There could be different use cases of the tool. For instance, thanks to the availability of provenance information, the tool can be used for error detection and update/improvement of Wikidata. Integration with Wikidata editing tools would be useful. For the time being, our tool only provides a link to a statement on the Wikidata website, leaving the possibility of content update to the users within Wikidata.

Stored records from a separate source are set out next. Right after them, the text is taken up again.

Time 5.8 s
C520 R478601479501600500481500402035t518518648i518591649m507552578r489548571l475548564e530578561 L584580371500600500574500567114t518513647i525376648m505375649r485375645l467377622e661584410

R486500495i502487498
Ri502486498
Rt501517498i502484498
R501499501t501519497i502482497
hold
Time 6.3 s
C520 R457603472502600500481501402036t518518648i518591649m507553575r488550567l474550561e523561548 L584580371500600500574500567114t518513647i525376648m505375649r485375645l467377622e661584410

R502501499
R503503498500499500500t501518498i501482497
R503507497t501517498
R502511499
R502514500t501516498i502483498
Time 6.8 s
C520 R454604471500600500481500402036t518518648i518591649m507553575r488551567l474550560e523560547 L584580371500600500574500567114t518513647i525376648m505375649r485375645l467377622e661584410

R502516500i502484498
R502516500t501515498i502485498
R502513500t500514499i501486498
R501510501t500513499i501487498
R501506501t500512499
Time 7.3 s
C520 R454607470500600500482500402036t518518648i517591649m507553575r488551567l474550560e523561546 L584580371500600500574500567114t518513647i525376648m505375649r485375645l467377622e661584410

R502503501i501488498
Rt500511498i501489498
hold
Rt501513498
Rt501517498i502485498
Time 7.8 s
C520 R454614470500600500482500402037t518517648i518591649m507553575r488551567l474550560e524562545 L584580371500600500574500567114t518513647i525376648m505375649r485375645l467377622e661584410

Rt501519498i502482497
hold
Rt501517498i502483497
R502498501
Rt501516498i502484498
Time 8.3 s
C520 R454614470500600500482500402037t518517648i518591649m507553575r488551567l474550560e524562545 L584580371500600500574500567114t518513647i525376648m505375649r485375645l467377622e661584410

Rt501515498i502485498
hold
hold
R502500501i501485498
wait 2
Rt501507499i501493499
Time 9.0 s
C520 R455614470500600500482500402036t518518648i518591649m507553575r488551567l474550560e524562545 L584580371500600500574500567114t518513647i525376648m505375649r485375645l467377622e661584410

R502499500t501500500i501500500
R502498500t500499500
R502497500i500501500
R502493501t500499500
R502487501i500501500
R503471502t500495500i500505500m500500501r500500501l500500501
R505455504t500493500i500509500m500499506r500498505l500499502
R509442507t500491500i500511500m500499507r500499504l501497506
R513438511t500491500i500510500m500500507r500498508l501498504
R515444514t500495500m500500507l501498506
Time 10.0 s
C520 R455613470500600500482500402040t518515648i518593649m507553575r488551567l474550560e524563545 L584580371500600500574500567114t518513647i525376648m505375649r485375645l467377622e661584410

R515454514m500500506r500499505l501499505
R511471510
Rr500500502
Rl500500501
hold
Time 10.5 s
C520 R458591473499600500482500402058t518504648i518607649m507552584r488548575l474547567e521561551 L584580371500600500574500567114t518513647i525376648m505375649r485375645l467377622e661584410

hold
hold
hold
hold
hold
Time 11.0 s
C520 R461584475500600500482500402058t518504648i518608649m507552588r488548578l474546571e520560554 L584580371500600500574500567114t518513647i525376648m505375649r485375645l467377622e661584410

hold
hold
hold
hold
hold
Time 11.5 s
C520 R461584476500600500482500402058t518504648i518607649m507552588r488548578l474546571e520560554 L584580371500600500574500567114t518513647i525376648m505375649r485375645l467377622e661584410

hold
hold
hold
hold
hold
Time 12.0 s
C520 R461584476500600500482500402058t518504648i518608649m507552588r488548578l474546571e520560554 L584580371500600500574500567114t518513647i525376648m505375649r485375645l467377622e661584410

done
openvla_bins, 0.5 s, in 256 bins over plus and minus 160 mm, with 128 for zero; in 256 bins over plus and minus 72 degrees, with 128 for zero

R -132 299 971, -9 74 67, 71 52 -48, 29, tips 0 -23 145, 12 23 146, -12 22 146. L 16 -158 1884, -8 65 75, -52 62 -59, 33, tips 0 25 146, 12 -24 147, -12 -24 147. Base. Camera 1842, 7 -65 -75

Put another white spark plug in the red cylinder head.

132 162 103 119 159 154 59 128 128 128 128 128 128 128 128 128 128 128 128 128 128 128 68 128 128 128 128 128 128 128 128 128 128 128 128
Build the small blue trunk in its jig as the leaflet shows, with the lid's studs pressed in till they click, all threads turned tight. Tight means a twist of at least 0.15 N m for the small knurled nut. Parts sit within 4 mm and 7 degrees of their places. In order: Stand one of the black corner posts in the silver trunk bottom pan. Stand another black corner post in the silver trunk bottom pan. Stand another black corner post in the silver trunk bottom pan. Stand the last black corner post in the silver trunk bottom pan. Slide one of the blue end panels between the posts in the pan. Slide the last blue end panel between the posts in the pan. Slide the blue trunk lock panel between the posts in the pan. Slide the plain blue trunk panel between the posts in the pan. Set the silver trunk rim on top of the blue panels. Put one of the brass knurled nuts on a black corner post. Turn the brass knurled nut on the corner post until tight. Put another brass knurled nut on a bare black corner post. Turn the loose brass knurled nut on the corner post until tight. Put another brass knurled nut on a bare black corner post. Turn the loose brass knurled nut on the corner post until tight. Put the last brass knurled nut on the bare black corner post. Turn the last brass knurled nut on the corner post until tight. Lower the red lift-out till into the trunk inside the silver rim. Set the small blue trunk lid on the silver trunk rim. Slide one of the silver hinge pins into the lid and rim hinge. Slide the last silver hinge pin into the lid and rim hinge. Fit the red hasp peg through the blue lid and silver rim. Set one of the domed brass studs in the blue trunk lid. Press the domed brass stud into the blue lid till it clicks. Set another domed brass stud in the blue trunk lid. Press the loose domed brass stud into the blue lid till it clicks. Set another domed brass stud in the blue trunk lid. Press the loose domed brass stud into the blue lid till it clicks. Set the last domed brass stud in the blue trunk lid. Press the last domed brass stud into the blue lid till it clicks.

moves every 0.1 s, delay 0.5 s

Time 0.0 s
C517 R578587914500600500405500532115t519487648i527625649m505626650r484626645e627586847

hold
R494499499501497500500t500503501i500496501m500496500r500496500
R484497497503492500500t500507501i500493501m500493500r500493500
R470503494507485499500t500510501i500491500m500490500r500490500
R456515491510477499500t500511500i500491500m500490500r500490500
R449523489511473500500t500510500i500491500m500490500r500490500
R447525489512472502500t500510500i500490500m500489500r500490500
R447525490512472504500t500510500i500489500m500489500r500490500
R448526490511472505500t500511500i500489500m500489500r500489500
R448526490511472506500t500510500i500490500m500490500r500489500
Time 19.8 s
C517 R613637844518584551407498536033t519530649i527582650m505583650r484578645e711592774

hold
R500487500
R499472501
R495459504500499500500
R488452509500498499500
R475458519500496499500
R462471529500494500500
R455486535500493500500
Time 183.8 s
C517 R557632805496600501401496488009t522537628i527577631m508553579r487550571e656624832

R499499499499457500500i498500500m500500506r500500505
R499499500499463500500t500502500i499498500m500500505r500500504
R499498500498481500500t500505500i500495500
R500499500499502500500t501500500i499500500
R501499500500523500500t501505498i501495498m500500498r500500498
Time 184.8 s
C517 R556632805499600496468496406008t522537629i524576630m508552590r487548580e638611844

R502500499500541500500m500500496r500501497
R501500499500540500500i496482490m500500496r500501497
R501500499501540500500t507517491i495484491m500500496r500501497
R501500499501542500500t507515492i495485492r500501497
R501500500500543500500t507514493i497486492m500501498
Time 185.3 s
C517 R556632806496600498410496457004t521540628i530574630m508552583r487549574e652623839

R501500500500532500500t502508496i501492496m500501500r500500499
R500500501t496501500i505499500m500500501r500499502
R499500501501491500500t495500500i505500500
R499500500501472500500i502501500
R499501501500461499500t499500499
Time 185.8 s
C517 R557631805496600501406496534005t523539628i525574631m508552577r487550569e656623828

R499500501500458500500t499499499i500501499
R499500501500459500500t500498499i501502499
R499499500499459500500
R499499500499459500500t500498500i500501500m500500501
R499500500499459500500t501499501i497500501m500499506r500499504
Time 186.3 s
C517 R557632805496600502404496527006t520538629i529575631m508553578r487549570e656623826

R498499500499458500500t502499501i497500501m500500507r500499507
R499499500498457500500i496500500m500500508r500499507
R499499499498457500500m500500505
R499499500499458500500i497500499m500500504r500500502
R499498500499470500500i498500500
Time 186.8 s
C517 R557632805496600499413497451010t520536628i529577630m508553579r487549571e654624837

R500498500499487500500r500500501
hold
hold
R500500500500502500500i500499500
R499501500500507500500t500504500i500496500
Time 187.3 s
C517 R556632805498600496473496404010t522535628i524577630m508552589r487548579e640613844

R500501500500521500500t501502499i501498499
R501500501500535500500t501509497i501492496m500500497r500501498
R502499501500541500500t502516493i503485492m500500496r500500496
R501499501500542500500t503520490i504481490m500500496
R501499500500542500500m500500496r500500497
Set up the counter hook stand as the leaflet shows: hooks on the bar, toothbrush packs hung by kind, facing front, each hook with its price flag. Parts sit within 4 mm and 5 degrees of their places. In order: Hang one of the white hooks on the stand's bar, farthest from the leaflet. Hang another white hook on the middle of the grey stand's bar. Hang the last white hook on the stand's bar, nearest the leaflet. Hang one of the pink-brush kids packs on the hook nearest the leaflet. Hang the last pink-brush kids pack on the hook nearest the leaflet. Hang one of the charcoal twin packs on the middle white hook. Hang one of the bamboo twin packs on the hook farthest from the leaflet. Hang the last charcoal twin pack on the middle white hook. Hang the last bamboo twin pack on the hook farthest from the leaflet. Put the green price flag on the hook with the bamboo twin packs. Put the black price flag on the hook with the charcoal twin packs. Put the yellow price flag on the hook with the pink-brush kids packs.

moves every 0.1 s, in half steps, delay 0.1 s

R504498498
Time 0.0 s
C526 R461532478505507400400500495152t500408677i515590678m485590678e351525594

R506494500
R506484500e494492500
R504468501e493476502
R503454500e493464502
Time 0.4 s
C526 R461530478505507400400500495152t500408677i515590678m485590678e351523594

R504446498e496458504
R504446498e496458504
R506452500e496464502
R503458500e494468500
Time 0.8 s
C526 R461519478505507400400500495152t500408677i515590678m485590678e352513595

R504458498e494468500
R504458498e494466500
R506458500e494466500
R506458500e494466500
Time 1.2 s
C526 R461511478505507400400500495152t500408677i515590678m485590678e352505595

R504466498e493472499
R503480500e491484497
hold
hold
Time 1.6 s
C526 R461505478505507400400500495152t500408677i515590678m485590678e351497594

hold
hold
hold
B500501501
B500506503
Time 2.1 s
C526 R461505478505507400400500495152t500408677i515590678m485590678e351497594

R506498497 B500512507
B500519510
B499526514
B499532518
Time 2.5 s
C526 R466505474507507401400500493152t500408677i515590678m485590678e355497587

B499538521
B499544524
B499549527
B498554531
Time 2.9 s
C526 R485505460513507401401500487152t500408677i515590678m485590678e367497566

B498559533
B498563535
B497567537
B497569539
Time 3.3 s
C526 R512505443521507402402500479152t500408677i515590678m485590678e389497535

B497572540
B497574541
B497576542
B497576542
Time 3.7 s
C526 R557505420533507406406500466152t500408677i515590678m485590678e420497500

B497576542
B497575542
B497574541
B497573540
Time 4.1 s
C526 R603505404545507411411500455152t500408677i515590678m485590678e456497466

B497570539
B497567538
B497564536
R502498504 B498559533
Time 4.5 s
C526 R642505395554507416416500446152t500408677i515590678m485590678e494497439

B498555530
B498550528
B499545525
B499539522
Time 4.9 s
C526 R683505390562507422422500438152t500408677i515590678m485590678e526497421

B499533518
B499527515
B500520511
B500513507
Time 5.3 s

Regarding the adaptability of the tool, although ReKisstory uses Wikidata as its primary data source, it is, in principle, data agnostic. To utilize other KGs, only the SPARQL queries and data mappings need to be adjusted. Similarly, its application is not restricted to the CH domain; it can be employed in any domain where temporal or event data are available. Additionally, although not described in detail in this article, a new data integration feature enables users to import data from CSV files, APIs, SPARQL endpoints, and websites, and to merge these with SPARQL query results from Wikidata.
Conclusion
Our literature review showed the limitation of the available LD tools and user evaluation. Although our list of previous studies is not exhaustive, Wikidata-centric visualization tools addressing the challenges of event data (as well as temporal data) in DH and CH are probably highly scarce. As such, studies that include user evaluation are hardly available.
From the user evaluation, we learn many insights into the user experience and needs for Wikidata tools. We found that there is still room for recognition to adapt and use Wikidata and SPARQL. This matches the evidence of increasing interest in, yet immaturity of Wikidata tools in DH (Zhao, 2023). However, the overall positive feedback for our tool confirms our concept and approach.
We discussed the (implicit) need and value of visualization tools that deal with events in LD for research purposes in DH and CH. In addition, we highlight how temporal data can be explored through events in Wikidata. Our study demonstrated that the tool uniquely addresses the user needs of LD visualization in the domain. In particular, the evaluation results indicate the improved access and visualization of LD through the seven time-related functionalities. Furthermore, it became evident that the Wikidata-centric approach to visualize events is valuable in the DH and CH domain, as opposed to the tools using Wikidata as the secondary content.
At the same time, the immaturity of the tool, time constraints, and abstract nature of the requirements may have resulted in some mixed reactions in the user evaluation. Nevertheless, our research can be used as a starting point to define and refine requirements and user specifications for the development of this type of tool.
Funding
The authors received no financial support for the research, authorship, and/or publication of this article.